Uno studio ha valutato l’impatto dai cambiamenti climatici su undici boschi in Alto Adige con un tratto in comune: sono foreste di protezione

Marco Mina
© Eurac Research | Marco Mina
by Giovanni Blandino

Le foreste di protezione sono aree di bosco che mettono al riparo persone, cose e terreni da rischi naturali potenzialmente distruttivi: frane, cadute di massi, colate di detriti e valanghe. Un nuovo studio di Eurac Research ha analizzato alcune delle foreste di protezione dell’Alto Adige, tutte molto diverse tra loro, simulando come la loro “dote protettiva” potrebbe modificarsi a seguito dei cambiamenti climatici.

Andermatt è una cittadina svizzera di qualche migliaio di abitanti. Si trova in Val D’Orsera, sulla strada che porta al San Gottardo, le montagne attorno presentano fianchi perlopiù spogli e disboscati. C’è però un’eccezione: proprio sopra la città si estende un fitto bosco, un triangolo verde che i locali chiamano la foresta di Gurschen. Sono questi alberi che da secoli mettono al riparo le case del paese da valanghe, smottamenti e cadute di massi. Non è un caso che già nel 1397, le autorità di Andermatt con un atto di inconsueta autonomia decisero di mettere sotto la propria giurisdizione quel bosco dichiarandola una bannwald – ovvero una foresta protetta. Oggi la storia e il valore degli alberi che crescono sopra a Andermatt sono raccontati da un sentiero informativo e celebrati da una festa centenaria.

In Alto Adige il 58% dei boschi hanno una funzione protettiva. Un quarto di questi difendono direttamente un’infrastruttura o un abitato dai pericoli naturali.

Il bosco di Andermatt non è che una delle molte foreste protettive delle Alpi. Si definiscono come “foreste di protezione” aree di bosco che mettono al riparo persone, cose e terreni da rischi naturali potenzialmente distruttivi. Si parla di frane, cadute di massi, colate di detriti di diverse dimensioni e – ovviamente – valanghe. Ora un nuovo studio di Eurac Research ha analizzato undici foreste di protezione dell’Alto Adige, tutte molto diverse tra loro.
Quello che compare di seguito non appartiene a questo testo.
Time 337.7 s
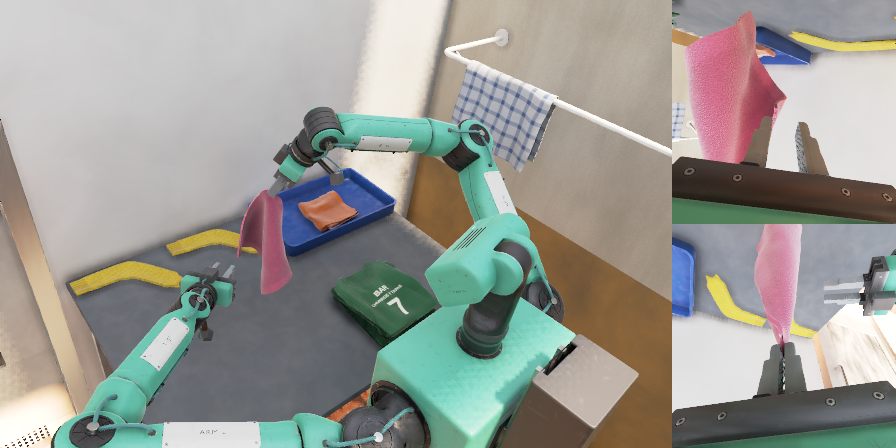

Ha valutato come e da quali pericoli naturali proteggono attualmente e infine ha simulato come la loro “dote protettiva” potrebbe modificarsi a seguito dei cambiamenti climatici.

Che cos’è una foresta di protezione?

In Alto Adige si stima che il 58% dell’area boschiva sia una foresta di protezione. Si intuisce quindi come la categoria sia piuttosto ampia. Solitamente infatti una foresta viene definita come protettiva quando è situata su un pendio di una montagna che copre un'area tra un pericolo potenziale e un bene o un'infrastruttura esposta. Ma ci sono altre caratteristiche da tenere in conto.

I boschi protettivi si dividono tra quelli che difendono direttamente – ad esempio quando hanno potenzialità di impedire che una valanga, una frana o dei massi raggiungano una strada, un gruppo di case o una centrale idroelettrica – e la cosiddetta protezione indiretta, cioè quando la foresta fa semplicemente in modo che il terreno non si eroda. In Alto Adige un quarto dei boschi protettivi ha una funzione di protezione diretta.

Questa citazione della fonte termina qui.